Transcrevo uma passagem da minha intervenção no encontro
... e foi assim ...
um dia escrevi - o amor é revolucionário e uma senhora que esculpi nas areias da praia, logo se levantou para me dizer
O amor é revolucionário? Interessante. Importa-se de me explicar mais claramente a sua ideia?
- e eu respondi que sim
Meu amor, nesta ilha rodeada de sonhos, se tivéssemos um barco, ai se tivéssemos um barco, como seria inútil este mar - lutaremos como somos e onde estamos.
A senhora de pé nas areias adiantou que as realidades quando ficcionadas, por vezes são mais verdadeiras - e ainda acrescentou - gostei de o ouvir, só é pena ser comunista.

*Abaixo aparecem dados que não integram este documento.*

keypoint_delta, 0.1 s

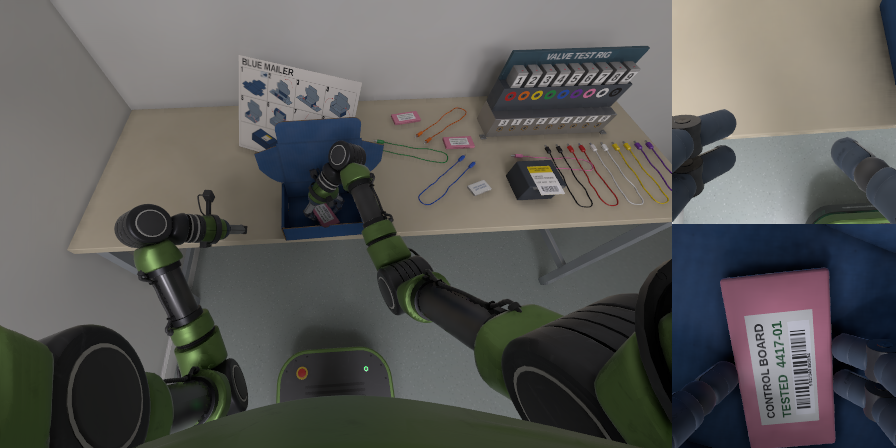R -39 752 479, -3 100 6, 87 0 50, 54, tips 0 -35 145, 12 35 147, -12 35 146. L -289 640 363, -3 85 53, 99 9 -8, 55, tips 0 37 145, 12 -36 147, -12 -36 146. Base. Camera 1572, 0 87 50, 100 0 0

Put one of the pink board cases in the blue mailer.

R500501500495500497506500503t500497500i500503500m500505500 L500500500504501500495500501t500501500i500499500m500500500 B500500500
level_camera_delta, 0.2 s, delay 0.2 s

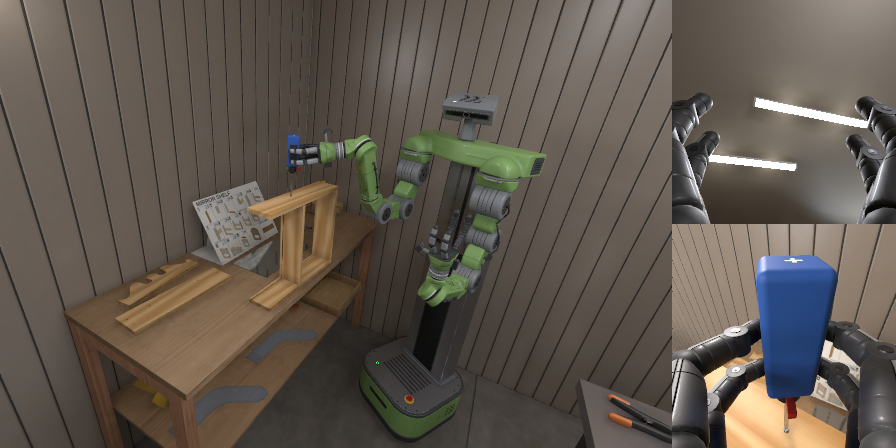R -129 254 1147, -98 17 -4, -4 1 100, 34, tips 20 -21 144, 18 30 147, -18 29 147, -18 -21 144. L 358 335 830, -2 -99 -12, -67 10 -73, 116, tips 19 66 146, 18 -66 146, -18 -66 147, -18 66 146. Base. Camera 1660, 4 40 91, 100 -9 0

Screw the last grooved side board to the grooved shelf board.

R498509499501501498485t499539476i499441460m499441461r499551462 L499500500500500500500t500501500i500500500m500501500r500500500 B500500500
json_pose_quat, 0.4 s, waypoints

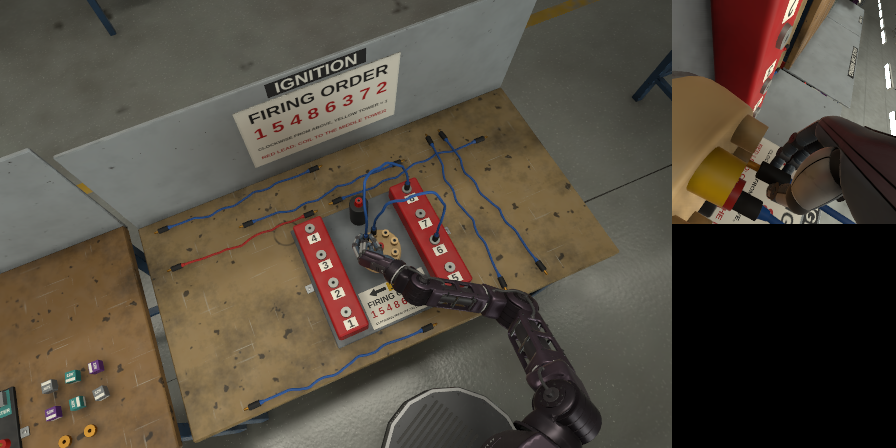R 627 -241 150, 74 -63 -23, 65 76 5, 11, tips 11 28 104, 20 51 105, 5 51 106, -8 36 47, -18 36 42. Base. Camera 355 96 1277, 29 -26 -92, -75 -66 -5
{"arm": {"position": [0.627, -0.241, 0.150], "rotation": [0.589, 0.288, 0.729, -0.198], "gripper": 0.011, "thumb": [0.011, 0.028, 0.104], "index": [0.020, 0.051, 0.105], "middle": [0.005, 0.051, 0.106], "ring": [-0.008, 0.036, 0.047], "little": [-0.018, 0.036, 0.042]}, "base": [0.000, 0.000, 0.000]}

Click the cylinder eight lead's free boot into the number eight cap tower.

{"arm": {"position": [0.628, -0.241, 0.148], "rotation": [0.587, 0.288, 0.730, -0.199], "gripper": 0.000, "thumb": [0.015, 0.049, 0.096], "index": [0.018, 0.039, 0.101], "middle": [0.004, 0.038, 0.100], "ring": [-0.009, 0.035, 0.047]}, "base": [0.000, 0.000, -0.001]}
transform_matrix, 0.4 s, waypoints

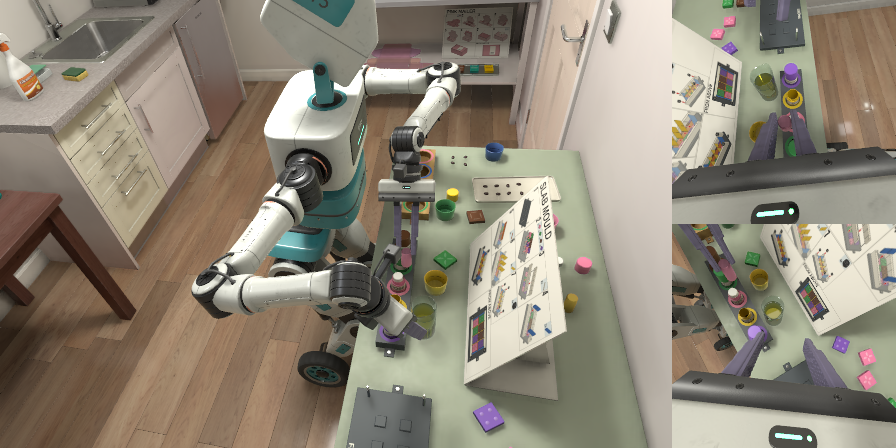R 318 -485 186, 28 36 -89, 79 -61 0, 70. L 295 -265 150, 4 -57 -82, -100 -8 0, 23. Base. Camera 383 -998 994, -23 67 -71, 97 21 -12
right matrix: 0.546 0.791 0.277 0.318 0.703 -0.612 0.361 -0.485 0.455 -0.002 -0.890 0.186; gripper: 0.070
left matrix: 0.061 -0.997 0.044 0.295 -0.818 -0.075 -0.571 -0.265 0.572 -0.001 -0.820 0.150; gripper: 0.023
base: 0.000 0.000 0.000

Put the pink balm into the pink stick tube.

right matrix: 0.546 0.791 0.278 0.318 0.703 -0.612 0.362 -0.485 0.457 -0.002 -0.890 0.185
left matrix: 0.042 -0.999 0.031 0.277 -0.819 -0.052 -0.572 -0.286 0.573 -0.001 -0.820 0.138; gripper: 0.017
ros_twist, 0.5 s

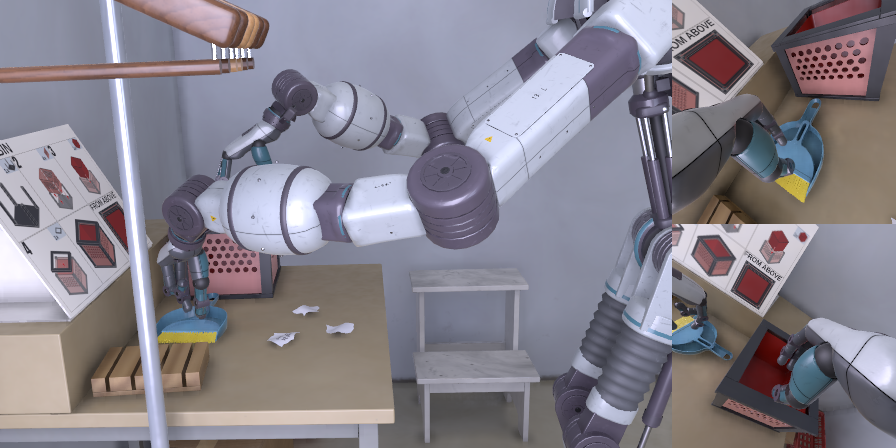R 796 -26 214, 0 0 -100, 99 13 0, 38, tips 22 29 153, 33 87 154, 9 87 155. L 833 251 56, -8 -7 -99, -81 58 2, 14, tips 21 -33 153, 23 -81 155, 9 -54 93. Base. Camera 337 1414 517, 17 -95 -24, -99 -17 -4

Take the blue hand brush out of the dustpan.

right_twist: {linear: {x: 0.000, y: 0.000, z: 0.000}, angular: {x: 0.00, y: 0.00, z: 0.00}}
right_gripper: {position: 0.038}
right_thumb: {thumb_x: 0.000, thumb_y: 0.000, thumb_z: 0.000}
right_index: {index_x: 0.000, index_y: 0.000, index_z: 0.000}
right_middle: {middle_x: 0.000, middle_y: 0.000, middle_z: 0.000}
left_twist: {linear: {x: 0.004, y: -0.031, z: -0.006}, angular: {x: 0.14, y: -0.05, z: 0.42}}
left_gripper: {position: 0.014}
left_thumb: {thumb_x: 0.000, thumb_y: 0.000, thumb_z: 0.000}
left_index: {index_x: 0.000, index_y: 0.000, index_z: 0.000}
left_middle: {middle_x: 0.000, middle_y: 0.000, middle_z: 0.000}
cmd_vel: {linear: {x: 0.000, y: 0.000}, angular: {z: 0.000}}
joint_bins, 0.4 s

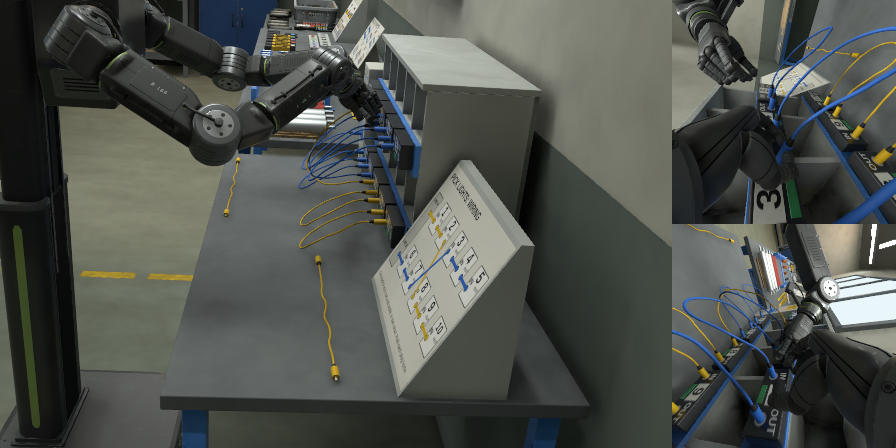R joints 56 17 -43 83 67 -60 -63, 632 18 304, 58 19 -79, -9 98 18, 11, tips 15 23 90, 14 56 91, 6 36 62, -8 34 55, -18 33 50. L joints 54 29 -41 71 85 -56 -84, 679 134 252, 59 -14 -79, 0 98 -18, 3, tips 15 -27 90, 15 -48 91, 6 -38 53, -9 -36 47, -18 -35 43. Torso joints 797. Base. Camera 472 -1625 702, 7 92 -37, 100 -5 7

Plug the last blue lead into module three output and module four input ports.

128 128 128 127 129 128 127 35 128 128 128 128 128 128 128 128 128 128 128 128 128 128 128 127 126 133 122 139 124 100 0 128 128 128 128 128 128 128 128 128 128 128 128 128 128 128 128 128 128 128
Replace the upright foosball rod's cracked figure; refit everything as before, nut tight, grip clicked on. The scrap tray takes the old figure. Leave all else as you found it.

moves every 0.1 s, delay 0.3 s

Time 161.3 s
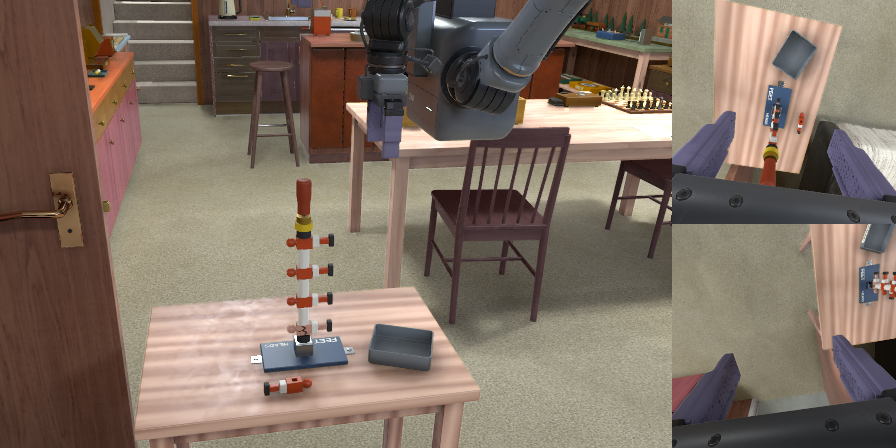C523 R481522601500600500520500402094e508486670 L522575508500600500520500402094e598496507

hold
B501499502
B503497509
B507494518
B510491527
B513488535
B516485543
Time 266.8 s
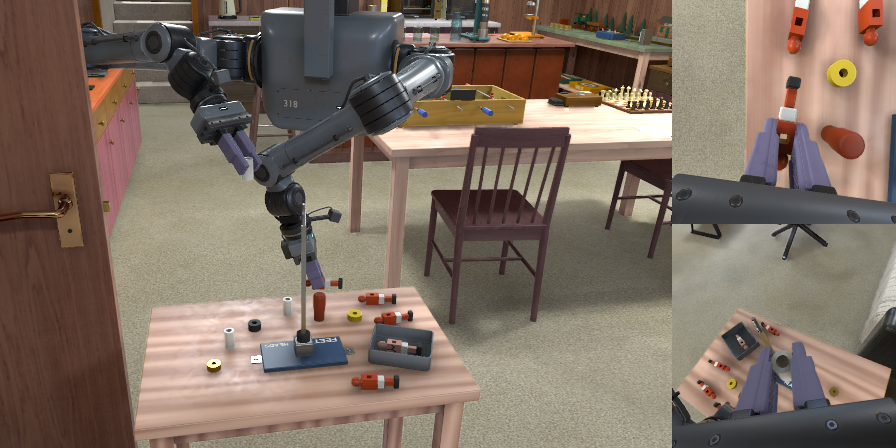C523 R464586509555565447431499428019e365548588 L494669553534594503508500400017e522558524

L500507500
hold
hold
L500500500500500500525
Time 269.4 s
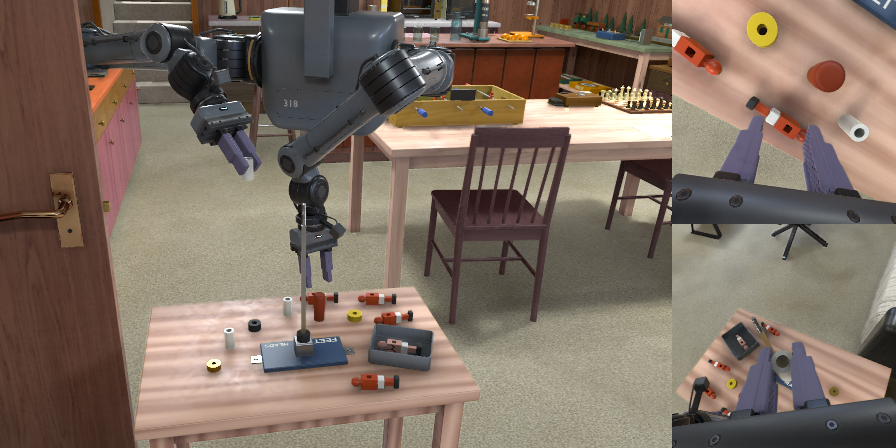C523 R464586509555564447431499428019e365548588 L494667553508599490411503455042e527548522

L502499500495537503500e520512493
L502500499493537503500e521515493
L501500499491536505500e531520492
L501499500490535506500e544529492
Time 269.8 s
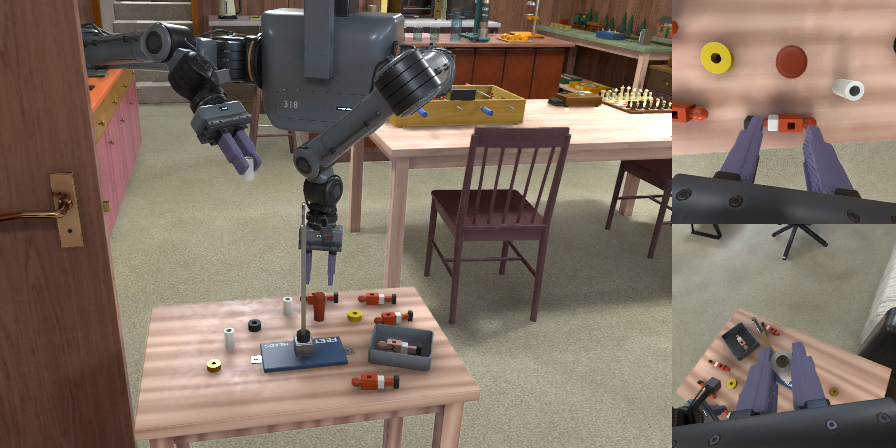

Olhei-a nos olhos e respondi que não queria salvar o mundo, só ajudar.
A poesia é um prazer para quem escreve, um desafio para quem lê.
Tudo se move, até o vento.
Por vezes um poema vale por um verso e um verso uma eternidade.
A senhora, ainda de pé disse não ter entendido mas que as palavras eram lindas.
... e foi assim...
neste Chão de Claridades, por mares nunca antes desgrenhados que subimos à nossa escarpa preferida para colocar um beijo no mastro mais alto da vida.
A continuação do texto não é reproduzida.